Мне было тринадцать лет, когда отец взял меня с собой из Ленинграда в Москву и привел к другу, носившему странное имя — Михоэлс, Соломон Михоэлс. Я знал только, что этот Соломон был нашим дальним родственником и актером. Взглянув на него, я изумился: да как может этакая обезьяна быть актером? Я думал, что все актеры должны быть красавцами, а этот — маленького роста, с отвратительно отвисшей нижней губой, да и говорил громко и безапелляционным тоном. На меня он едва обратил внимание. Увидев Михоэлса через некоторое время в роли короля Лира, я был потрясен: это комичное, безобразное лицо могло выражать сильнейшие страсти и глубочайшие чувства, этот хриплый голос звучал трагически и мягко, гневно и строго, этот низкорослый человек был величествен, а идиш, который я иногда слышал в разговорах домашних и который казался мне лишь пародией на немецкий, был поэтически возвышенным языком Шекспира. Внезапно я увидел Соломона Михоэлса другими глазами — он предстал передо мной гениальным трагиком. Его постоянный спутник, шут, которого играл Вениамин Зускин, был фигурой хотя и гротескной, но тоже трагической. Остроты шута вызывали громкий смех, но этот смех мог легко перейти в рыдания. Оба артиста были незабываемы и нераздельны в своей контрастности. С тех пор мне довелось посмотреть не одну трагедию Шекспира в нескольких странах, но никто из шекспировских персонажей не произвел на меня более сильного впечатления, чем еврейский Лир и его всегдашний партнер, еврейский шут:
Так пел шут. Его жесты были комичны, но свидетельствовали о любви и печали.
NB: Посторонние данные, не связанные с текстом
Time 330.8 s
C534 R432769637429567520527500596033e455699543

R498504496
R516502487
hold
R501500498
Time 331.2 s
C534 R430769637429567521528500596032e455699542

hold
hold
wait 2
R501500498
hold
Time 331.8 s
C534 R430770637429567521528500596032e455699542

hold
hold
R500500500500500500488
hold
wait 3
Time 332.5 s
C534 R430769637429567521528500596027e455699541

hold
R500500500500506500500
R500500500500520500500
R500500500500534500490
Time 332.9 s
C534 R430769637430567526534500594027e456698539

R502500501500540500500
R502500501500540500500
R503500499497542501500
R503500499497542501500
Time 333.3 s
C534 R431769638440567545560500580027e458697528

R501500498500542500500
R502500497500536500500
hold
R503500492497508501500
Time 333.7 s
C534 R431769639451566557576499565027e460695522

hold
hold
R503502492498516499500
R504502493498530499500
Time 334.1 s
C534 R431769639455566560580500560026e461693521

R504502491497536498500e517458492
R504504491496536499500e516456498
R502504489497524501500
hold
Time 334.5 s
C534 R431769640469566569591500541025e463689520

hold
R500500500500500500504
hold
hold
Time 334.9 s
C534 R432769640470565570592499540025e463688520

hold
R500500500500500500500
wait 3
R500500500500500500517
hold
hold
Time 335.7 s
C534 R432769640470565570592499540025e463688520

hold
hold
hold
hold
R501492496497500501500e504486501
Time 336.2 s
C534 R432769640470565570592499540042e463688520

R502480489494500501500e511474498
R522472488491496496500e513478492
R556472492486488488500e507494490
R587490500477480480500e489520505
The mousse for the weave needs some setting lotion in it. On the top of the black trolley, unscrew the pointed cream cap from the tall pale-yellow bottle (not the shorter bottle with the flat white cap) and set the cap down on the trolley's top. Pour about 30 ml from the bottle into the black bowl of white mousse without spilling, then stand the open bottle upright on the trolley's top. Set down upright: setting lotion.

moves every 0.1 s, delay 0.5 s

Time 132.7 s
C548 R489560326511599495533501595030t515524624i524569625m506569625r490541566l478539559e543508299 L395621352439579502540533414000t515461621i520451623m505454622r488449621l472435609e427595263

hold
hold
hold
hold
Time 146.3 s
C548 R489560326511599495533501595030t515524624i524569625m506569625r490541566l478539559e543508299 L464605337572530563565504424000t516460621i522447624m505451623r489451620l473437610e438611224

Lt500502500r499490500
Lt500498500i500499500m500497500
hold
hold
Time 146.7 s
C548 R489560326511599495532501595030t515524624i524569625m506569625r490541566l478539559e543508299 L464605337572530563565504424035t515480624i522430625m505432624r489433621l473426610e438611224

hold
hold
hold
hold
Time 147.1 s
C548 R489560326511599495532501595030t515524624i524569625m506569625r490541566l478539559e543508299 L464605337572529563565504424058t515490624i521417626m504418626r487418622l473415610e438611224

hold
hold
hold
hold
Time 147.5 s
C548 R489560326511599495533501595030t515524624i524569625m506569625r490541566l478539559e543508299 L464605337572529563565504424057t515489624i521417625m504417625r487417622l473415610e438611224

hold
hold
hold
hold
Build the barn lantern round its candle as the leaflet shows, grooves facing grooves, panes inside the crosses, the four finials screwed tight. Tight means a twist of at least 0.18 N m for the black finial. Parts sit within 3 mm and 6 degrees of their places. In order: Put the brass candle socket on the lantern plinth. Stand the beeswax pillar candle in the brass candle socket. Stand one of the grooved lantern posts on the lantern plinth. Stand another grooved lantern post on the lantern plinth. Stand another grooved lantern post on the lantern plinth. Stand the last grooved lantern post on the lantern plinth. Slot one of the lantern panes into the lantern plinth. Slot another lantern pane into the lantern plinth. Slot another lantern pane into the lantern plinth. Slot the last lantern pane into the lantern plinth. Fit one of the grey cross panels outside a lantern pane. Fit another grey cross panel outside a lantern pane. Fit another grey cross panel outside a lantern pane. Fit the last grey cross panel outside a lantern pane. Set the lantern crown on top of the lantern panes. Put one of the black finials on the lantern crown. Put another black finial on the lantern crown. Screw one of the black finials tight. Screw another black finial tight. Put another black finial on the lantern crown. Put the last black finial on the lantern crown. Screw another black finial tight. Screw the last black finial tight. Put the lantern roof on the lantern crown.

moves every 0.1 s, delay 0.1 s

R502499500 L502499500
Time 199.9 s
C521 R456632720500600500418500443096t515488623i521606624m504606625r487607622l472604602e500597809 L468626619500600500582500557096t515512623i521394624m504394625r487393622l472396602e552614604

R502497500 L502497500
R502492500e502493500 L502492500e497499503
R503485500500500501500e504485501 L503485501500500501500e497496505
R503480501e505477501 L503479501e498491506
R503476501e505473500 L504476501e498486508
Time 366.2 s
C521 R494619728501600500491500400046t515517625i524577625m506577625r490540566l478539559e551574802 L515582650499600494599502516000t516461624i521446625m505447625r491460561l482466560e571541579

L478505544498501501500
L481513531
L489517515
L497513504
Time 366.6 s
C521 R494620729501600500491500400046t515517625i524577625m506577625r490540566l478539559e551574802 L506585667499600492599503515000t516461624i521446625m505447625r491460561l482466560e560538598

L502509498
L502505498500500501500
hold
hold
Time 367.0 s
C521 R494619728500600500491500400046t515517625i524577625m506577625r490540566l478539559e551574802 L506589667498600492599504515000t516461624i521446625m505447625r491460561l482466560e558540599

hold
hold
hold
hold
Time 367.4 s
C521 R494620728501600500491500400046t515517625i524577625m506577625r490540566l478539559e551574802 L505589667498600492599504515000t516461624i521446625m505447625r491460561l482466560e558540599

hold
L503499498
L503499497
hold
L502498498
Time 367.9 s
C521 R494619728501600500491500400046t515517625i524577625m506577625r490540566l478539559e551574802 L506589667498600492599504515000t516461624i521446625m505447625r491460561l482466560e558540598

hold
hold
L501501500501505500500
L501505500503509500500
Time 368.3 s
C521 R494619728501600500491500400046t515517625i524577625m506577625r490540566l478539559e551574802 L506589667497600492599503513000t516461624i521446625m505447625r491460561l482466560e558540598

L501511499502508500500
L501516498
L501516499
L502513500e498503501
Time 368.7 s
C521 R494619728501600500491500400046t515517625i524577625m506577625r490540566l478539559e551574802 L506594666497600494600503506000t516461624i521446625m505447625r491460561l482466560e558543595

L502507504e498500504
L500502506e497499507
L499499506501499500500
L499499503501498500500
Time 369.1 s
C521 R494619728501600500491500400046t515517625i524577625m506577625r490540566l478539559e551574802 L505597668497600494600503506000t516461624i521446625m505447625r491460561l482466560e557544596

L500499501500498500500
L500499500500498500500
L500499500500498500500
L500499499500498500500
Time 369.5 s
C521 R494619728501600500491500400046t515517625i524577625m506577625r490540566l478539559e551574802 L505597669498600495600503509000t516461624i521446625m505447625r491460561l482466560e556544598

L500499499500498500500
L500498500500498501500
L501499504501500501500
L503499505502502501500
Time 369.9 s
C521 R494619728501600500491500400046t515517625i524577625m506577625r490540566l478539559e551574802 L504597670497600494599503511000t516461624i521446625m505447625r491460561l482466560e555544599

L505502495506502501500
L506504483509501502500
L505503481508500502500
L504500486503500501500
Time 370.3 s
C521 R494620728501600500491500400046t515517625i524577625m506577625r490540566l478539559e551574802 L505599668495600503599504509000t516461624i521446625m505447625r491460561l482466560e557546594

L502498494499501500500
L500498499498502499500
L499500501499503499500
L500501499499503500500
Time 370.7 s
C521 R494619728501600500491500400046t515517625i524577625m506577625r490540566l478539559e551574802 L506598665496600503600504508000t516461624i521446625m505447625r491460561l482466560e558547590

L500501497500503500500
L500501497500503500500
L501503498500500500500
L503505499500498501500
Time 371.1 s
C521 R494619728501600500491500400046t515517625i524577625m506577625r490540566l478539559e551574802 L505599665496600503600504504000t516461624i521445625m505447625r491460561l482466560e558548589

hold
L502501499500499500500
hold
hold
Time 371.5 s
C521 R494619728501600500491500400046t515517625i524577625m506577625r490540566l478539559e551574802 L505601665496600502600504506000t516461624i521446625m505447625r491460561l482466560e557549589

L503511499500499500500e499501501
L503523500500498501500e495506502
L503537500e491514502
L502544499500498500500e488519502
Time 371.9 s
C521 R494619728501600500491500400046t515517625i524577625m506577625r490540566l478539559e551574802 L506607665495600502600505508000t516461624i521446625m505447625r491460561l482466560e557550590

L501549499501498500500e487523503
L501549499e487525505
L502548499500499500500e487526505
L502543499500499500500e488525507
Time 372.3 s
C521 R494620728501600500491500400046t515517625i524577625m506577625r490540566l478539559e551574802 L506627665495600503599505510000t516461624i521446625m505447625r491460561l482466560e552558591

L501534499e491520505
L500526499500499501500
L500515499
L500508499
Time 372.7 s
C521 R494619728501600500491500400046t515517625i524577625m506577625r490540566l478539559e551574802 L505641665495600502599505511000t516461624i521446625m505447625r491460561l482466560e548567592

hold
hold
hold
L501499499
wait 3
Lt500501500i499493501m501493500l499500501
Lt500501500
Я все еще слышу последние слова умирающего короля:
Лишь много позже я узнал, как погибли они оба, — Михоэлс был убит в Минске по приказу Сталина в 1948 г., а Зускин расстрелян через несколько лет в Москве после долгих допросов и нечеловеческих пыток. Обоих обвинили в еврейском национализме — они говорили на идиш и играли на идиш Шекспира и Шолом-Алейхема. Разве не было это достаточной причиной для вынесения смертного приговора социалистическим судом?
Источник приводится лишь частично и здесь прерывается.